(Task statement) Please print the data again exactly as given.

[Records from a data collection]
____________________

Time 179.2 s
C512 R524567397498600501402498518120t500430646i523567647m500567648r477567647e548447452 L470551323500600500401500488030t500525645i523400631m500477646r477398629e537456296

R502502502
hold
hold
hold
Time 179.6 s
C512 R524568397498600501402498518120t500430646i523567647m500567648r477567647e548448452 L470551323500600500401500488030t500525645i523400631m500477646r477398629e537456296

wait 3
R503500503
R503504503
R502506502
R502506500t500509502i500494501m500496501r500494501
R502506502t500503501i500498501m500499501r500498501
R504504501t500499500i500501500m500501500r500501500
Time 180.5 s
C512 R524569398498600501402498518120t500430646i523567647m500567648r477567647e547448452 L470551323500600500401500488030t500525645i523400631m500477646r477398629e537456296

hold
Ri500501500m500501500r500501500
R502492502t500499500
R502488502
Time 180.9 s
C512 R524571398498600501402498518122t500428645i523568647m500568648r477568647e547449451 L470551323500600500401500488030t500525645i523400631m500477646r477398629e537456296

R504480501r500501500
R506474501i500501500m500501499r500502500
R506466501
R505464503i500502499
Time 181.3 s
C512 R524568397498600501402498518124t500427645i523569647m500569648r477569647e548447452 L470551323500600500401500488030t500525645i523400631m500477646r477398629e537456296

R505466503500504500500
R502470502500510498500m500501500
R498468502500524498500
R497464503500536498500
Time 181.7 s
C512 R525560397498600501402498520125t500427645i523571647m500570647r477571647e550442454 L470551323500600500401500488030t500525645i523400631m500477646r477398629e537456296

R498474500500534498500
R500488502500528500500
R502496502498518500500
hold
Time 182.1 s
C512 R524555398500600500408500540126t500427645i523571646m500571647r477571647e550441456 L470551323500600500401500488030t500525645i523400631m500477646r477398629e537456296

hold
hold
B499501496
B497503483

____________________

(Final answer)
Time 179.2 s
C512 R524567397498600501402498518120t500430646i523567647m500567648r477567647e548447452 L470551323500600500401500488030t500525645i523400631m500477646r477398629e537456296

R502502502
hold
hold
hold
Time 179.6 s
C512 R524568397498600501402498518120t500430646i523567647m500567648r477567647e548448452 L470551323500600500401500488030t500525645i523400631m500477646r477398629e537456296

wait 3
R503500503
R503504503
R502506502
R502506500t500509502i500494501m500496501r500494501
R502506502t500503501i500498501m500499501r500498501
R504504501t500499500i500501500m500501500r500501500
Time 180.5 s
C512 R524569398498600501402498518120t500430646i523567647m500567648r477567647e547448452 L470551323500600500401500488030t500525645i523400631m500477646r477398629e537456296

hold
Ri500501500m500501500r500501500
R502492502t500499500
R502488502
Time 180.9 s
C512 R524571398498600501402498518122t500428645i523568647m500568648r477568647e547449451 L470551323500600500401500488030t500525645i523400631m500477646r477398629e537456296

R504480501r500501500
R506474501i500501500m500501499r500502500
R506466501
R505464503i500502499
Time 181.3 s
C512 R524568397498600501402498518124t500427645i523569647m500569648r477569647e548447452 L470551323500600500401500488030t500525645i523400631m500477646r477398629e537456296

R505466503500504500500
R502470502500510498500m500501500
R498468502500524498500
R497464503500536498500
Time 181.7 s
C512 R525560397498600501402498520125t500427645i523571647m500570647r477571647e550442454 L470551323500600500401500488030t500525645i523400631m500477646r477398629e537456296

R498474500500534498500
R500488502500528500500
R502496502498518500500
hold
Time 182.1 s
C512 R524555398500600500408500540126t500427645i523571646m500571647r477571647e550441456 L470551323500600500401500488030t500525645i523400631m500477646r477398629e537456296

hold
hold
B499501496
B497503483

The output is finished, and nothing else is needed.